I hear the noise of my own voice:
The painter's vision is not a lens,
it trembles to caress the light.
But sometimes everything I write
with the threadbare art of my eye
seems a snapshot,
lurid, rapid, garish, grouped,
heightened from life,
yet paralyzed by fact.
All's misalliance.
Yet why not say what happened?
Pray for the grace of accuracy
Vermeer1 gave to the sun's illumination
stealing like the tide across a map
to his girl solid with yearning.
We are poor passing facts,
warned by that to give
each figure in the photograph
his living name.

(Day by Day, 1977)

 

1Johannes Vermeer or Jan Vermeer (October 31, 1632 - buried on December 15, 1675) was a Dutch painter, who lived and worked in Delft. He is also sometimes referred to as Vermeer of Delft or Johannes van der Meer.
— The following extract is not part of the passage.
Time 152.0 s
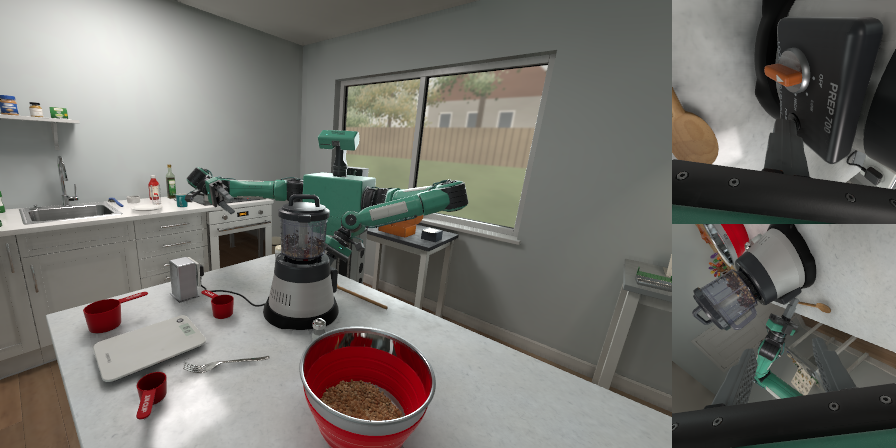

Alongside Rembrandt, Vermeer is the best known painter of the Dutch Golden Age, and his paintings are admired for their transparent colours, careful composition, and brilliant use of light. Although his choice of subject matter, colors, and composition was similar to that of certain contemporaries (especially Pieter de Hooch,Vermeer acheived a timeless, monumental quality in his paintings that places it on a level all its own. His total production was extremely small by the standards of the time, perhaps 50 paintings in all, of which approximately 35 have survived. His current reputation is a recent phenomenon; all but forgotten, he was "rediscovered" by the French writer, critic, and activist Thore-Burger in the mid-19th Century, and his stature has been on the ascent ever since.